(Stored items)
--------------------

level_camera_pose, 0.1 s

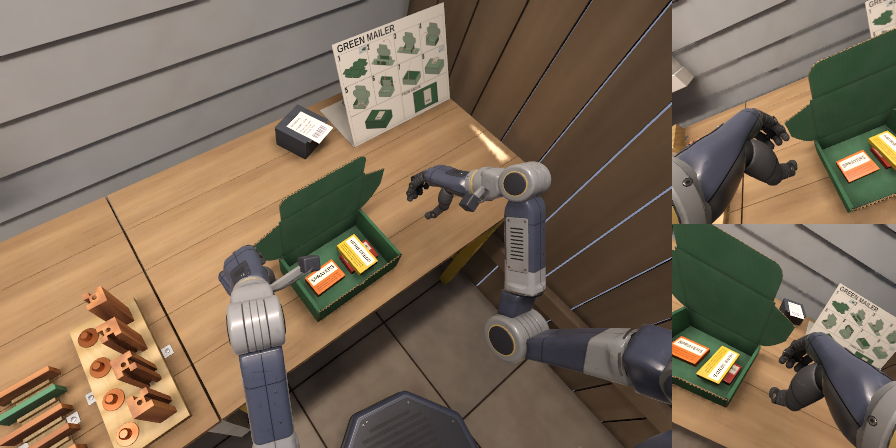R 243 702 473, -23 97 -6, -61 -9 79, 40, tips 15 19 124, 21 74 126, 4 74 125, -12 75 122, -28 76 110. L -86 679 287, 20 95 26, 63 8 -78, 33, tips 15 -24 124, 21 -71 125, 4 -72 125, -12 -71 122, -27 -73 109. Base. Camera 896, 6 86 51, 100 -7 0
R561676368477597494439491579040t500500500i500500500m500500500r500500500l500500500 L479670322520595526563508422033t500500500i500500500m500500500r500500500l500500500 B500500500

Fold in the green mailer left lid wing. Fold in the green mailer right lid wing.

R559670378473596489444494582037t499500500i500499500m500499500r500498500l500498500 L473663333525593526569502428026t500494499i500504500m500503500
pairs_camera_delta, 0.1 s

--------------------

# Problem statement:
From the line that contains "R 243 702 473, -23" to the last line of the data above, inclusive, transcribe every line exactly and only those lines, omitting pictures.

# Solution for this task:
R 243 702 473, -23 97 -6, -61 -9 79, 40, tips 15 19 124, 21 74 126, 4 74 125, -12 75 122, -28 76 110. L -86 679 287, 20 95 26, 63 8 -78, 33, tips 15 -24 124, 21 -71 125, 4 -72 125, -12 -71 122, -27 -73 109. Base. Camera 896, 6 86 51, 100 -7 0
R561676368477597494439491579040t500500500i500500500m500500500r500500500l500500500 L479670322520595526563508422033t500500500i500500500m500500500r500500500l500500500 B500500500

Fold in the green mailer left lid wing. Fold in the green mailer right lid wing.

R559670378473596489444494582037t499500500i500499500m500499500r500498500l500498500 L473663333525593526569502428026t500494499i500504500m500503500
pairs_camera_delta, 0.1 s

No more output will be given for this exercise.